The Alpenkorps reached the Turnu Roșu Pass on the 26th. This engagement amounted to the only instance of Romanian opposition against the days-long march of the Germans through the mountains. Although the Romanian position fell, the battle resulted in a tactical victory for the Romanians. The Romanian force that General Culcer had sent into the mountains was not meant to halt the enemy, its purpose was merely surveillance. And this objective was accomplished: the Germans thought that the Romanians seemed unaware of their presence, but the Romanians had actually spotted the Alpenkorps. Culcer's stationing of a unit above Voineasa proved prescient.
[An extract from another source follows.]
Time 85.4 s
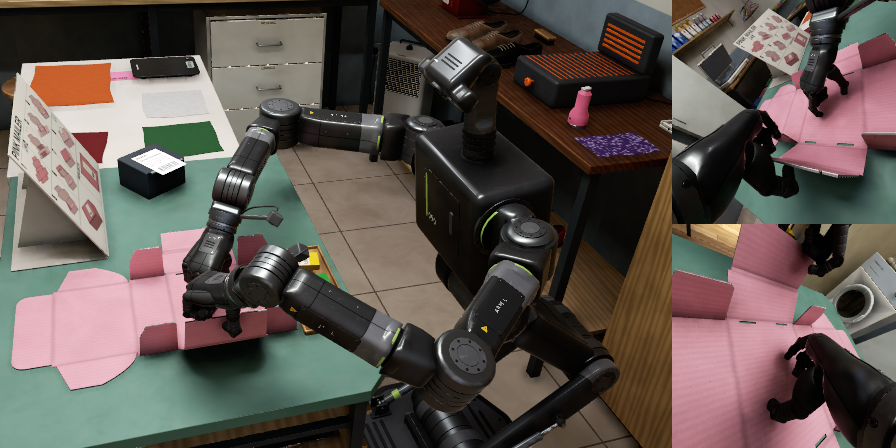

The Romanian garrison escaped, taking with it an unknown number of German prisoners.

These prisoners had revealed to Culcer on 24 September that two regiments from a German division located near Nagyszeben (Sibiu/Hermannstadt) had entered the mountains "in order to attack in the Lotru and Sadu valleys". Culcer passed this information on to General Popovici, adding that two other reports confirmed it. One report emanated from west of Mount Csindrel (Cindrel), in the area of what is today Lake Oașa. In response to these reports, Popovici sent two battalions into the mountains: one battalion and some guns for the protection of the Red Tower Pass and another battalion was dispatched to protect the regions west of the pass. German General Erich von Falkenhayn interpreted the shifting of these two battalions as a last-minute attempt by Popovici to withdraw, and in consequence ordered his subordinate to attack late on 25 September. However, dusk was already falling and little could be gained by attacking at such a late hour. The German attack began at dawn on the 26th.